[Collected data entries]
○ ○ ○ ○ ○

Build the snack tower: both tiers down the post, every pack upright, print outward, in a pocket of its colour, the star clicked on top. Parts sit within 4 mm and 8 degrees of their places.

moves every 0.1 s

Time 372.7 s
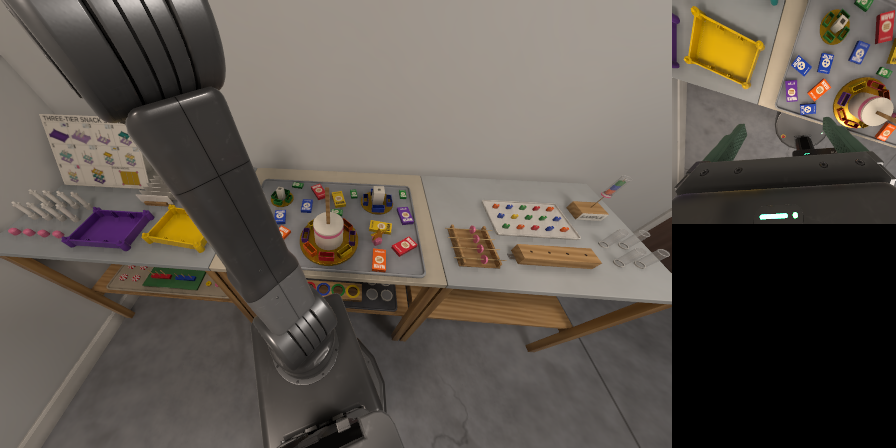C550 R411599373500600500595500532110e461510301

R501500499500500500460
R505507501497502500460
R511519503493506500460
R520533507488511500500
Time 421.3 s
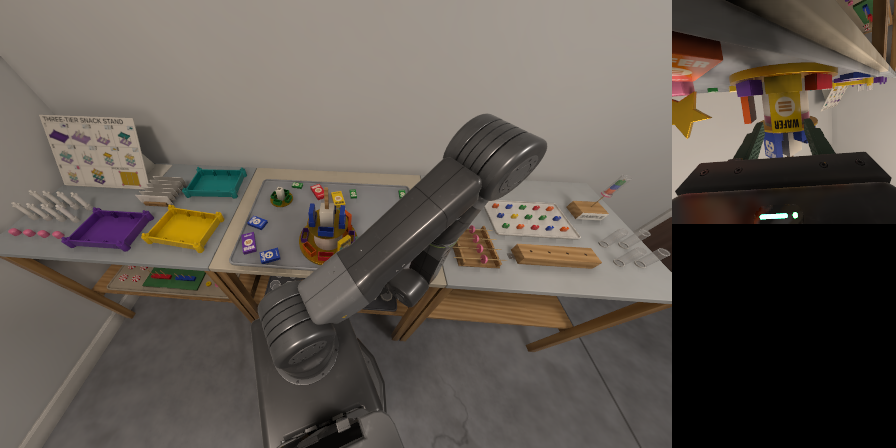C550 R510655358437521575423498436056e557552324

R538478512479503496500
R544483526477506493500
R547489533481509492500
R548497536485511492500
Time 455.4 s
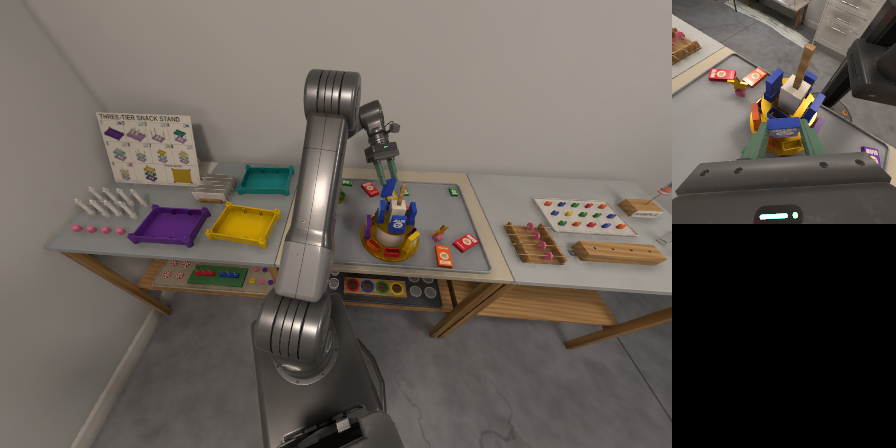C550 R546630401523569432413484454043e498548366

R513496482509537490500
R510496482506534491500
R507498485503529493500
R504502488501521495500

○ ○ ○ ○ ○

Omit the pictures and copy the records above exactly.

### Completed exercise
Build the snack tower: both tiers down the post, every pack upright, print outward, in a pocket of its colour, the star clicked on top. Parts sit within 4 mm and 8 degrees of their places.

moves every 0.1 s

Time 372.7 s
C550 R411599373500600500595500532110e461510301

R501500499500500500460
R505507501497502500460
R511519503493506500460
R520533507488511500500
Time 421.3 s
C550 R510655358437521575423498436056e557552324

R538478512479503496500
R544483526477506493500
R547489533481509492500
R548497536485511492500
Time 455.4 s
C550 R546630401523569432413484454043e498548366

R513496482509537490500
R510496482506534491500
R507498485503529493500
R504502488501521495500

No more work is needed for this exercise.